Como poderíamos classificar O Processo do Desejo? Não seria simples encaixar o filme de Marco Bellocchio em qualquer gênero. No início, quando transita em meio às obras de arte, a personagem Sandra parece menos definida enquanto pessoa e mais como sensação espontânea, um ser guiado pelo desejo (palavra esta que, aliás, aparecerá diversas vezes no texto). Pouco importa o passado dela e suas aspirações. Ficamos vidrados no olhar provocante e curioso que lança a pinturas e estátuas. Sandra está em consonância com seu desejo, absorta frente ao quadro de Da Vinci no qual a mãe amamenta seu filho. O olhar da criança no retrato revela o traço incestuoso e ao mesmo tempo terno próprio do amor materno.

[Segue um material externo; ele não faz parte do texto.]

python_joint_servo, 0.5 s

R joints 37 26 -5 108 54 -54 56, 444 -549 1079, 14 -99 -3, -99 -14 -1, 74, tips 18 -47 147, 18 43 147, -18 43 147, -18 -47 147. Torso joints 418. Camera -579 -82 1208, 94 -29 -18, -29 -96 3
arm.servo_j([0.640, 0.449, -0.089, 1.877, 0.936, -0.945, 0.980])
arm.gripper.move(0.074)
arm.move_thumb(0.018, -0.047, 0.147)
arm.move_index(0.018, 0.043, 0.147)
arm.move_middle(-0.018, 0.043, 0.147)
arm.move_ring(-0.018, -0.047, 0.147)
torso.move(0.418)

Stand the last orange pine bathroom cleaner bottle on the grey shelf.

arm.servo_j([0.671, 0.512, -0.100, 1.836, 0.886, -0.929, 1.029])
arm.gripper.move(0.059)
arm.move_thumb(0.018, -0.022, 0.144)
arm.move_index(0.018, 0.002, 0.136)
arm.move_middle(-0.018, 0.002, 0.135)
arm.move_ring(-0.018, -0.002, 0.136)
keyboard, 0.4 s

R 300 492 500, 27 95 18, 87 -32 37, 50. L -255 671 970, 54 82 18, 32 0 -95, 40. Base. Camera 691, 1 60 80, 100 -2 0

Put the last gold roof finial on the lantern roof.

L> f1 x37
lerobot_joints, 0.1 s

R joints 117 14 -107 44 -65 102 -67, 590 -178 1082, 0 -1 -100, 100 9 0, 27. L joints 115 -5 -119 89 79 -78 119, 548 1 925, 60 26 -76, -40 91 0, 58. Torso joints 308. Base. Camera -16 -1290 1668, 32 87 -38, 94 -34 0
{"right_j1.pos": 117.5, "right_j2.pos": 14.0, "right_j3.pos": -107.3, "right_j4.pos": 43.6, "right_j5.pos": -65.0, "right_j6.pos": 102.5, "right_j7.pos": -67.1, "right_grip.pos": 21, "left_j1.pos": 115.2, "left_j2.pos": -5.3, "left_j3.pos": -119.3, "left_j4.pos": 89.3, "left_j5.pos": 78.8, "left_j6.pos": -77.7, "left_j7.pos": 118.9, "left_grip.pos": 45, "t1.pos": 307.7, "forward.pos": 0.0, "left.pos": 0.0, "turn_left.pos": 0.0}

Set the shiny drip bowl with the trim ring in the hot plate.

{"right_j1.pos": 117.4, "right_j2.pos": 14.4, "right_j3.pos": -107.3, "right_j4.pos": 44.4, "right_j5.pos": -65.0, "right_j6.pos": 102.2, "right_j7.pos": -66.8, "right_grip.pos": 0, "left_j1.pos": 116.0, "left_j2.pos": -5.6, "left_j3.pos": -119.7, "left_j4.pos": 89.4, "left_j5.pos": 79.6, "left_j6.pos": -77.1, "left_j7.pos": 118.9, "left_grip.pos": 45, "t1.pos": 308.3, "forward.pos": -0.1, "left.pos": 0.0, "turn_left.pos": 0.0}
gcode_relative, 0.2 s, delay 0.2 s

Sandra vacila no instante em que poderia gritar para sair do museu. A porta fecha e ela dá meia volta, sem lamentações. A partir desse momento, sobretudo após surgir o enigma Lorenzo, o filme adquire atmosfera onírica, porém sem perder contato com a realidade. Homem e mulher são então regidos por algo que não lhes permite reação. Ela e seu desejo (represado) de ser possuída ali no museu, enquanto ele - espera-se que o macho aborde a mulher disponível - é "obrigado" a tê-la. Sandra mostra-se, até certo ponto, histérica. Lorenzo é libertário, maduro e atraído pelo inconsciente dela.

Logo a jovem precisa sair da posição de desejante, negando o intuito de fazer amor, ao passo que ele (afirmativo por excelência) segue firme. Há embate entre desejo e “necessidade”, certo e errado digladiando-se. O sexo aparece quase num bailado, feito de pequenos coitos interrompidos até a “aceitação” final. O sol da manhã trás consigo chave reveladora que “autoriza” a mulher a culpar seu parceiro, ou seja, ela goza, aproveita, mas precisa acusar o outro para justificar seu ato (de prazer).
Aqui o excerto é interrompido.